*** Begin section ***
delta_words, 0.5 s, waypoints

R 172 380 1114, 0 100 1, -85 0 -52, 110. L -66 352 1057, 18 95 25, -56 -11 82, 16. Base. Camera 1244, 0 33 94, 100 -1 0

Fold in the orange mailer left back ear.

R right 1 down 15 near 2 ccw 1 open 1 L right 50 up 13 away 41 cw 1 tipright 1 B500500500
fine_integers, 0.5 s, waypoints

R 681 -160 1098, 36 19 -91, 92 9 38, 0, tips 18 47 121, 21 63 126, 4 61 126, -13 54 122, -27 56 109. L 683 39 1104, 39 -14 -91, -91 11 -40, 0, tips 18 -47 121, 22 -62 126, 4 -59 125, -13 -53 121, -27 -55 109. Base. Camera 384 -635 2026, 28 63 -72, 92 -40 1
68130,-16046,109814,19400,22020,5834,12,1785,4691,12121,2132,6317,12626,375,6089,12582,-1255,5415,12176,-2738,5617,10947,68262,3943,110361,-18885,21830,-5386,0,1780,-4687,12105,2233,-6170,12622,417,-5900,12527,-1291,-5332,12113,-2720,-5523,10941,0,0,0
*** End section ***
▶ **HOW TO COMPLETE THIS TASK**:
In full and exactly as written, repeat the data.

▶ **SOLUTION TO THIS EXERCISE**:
delta_words, 0.5 s, waypoints

R 172 380 1114, 0 100 1, -85 0 -52, 110. L -66 352 1057, 18 95 25, -56 -11 82, 16. Base. Camera 1244, 0 33 94, 100 -1 0

Fold in the orange mailer left back ear.

R right 1 down 15 near 2 ccw 1 open 1 L right 50 up 13 away 41 cw 1 tipright 1 B500500500
fine_integers, 0.5 s, waypoints

R 681 -160 1098, 36 19 -91, 92 9 38, 0, tips 18 47 121, 21 63 126, 4 61 126, -13 54 122, -27 56 109. L 683 39 1104, 39 -14 -91, -91 11 -40, 0, tips 18 -47 121, 22 -62 126, 4 -59 125, -13 -53 121, -27 -55 109. Base. Camera 384 -635 2026, 28 63 -72, 92 -40 1
68130,-16046,109814,19400,22020,5834,12,1785,4691,12121,2132,6317,12626,375,6089,12582,-1255,5415,12176,-2738,5617,10947,68262,3943,110361,-18885,21830,-5386,0,1780,-4687,12105,2233,-6170,12622,417,-5900,12527,-1291,-5332,12113,-2720,-5523,10941,0,0,0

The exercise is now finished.